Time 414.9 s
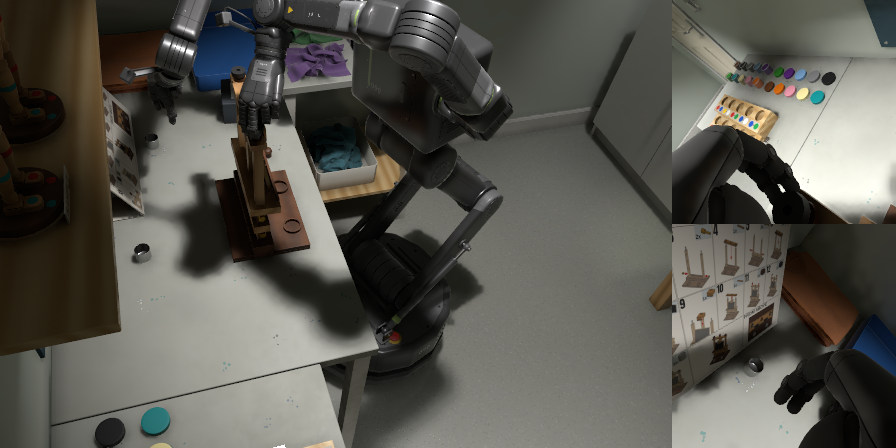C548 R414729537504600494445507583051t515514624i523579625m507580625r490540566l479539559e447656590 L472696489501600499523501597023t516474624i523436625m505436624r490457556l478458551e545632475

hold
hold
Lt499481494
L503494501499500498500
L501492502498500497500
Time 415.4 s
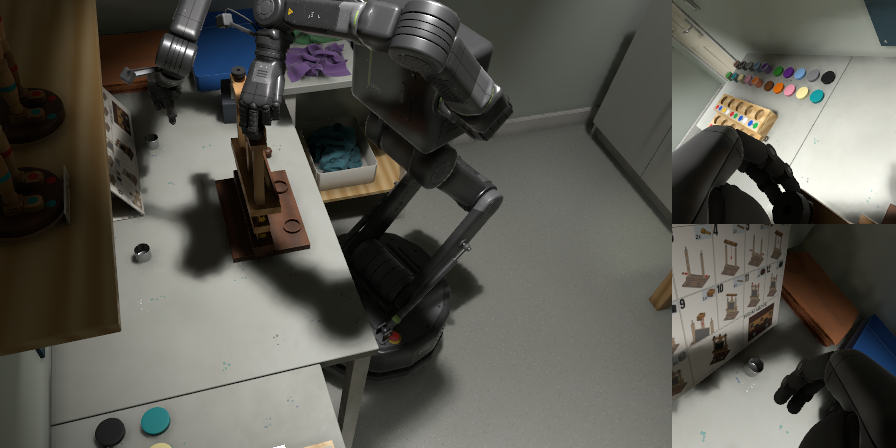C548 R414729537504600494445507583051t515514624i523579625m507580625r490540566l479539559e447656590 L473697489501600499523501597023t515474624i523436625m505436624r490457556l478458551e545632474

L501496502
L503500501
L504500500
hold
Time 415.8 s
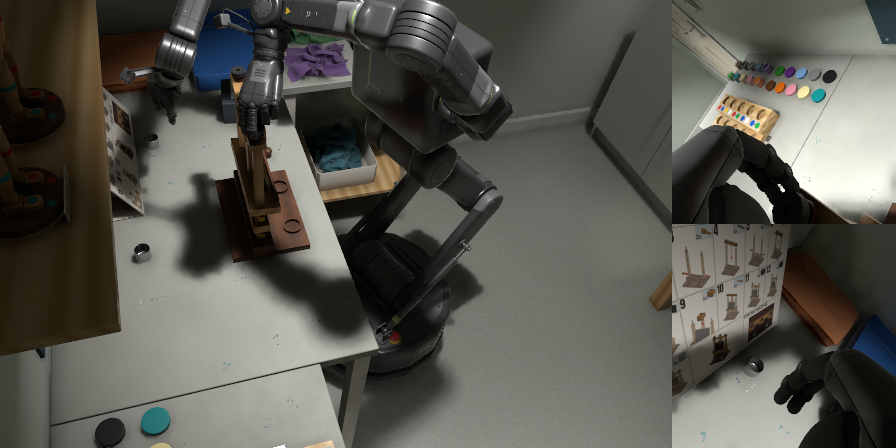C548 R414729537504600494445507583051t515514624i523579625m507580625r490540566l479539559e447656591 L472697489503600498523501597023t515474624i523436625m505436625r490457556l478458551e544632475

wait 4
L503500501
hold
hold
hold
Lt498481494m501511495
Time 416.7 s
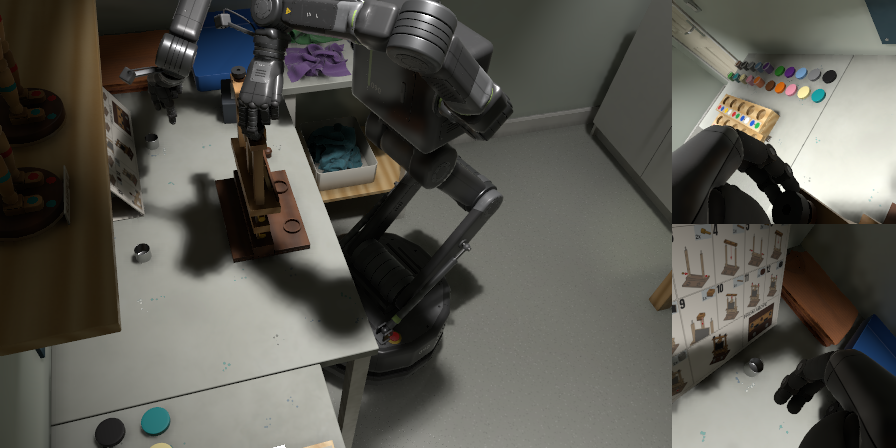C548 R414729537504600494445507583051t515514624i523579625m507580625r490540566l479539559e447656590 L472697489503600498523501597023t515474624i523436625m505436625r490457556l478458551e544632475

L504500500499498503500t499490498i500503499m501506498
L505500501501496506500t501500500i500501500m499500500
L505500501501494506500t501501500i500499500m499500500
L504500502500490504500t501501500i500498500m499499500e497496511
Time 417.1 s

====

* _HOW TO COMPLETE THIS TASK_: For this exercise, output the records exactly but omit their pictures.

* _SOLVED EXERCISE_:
Time 414.9 s
C548 R414729537504600494445507583051t515514624i523579625m507580625r490540566l479539559e447656590 L472696489501600499523501597023t516474624i523436625m505436624r490457556l478458551e545632475

hold
hold
Lt499481494
L503494501499500498500
L501492502498500497500
Time 415.4 s
C548 R414729537504600494445507583051t515514624i523579625m507580625r490540566l479539559e447656590 L473697489501600499523501597023t515474624i523436625m505436624r490457556l478458551e545632474

L501496502
L503500501
L504500500
hold
Time 415.8 s
C548 R414729537504600494445507583051t515514624i523579625m507580625r490540566l479539559e447656591 L472697489503600498523501597023t515474624i523436625m505436625r490457556l478458551e544632475

wait 4
L503500501
hold
hold
hold
Lt498481494m501511495
Time 416.7 s
C548 R414729537504600494445507583051t515514624i523579625m507580625r490540566l479539559e447656590 L472697489503600498523501597023t515474624i523436625m505436625r490457556l478458551e544632475

L504500500499498503500t499490498i500503499m501506498
L505500501501496506500t501500500i500501500m499500500
L505500501501494506500t501501500i500499500m499500500
L504500502500490504500t501501500i500498500m499499500e497496511
Time 417.1 s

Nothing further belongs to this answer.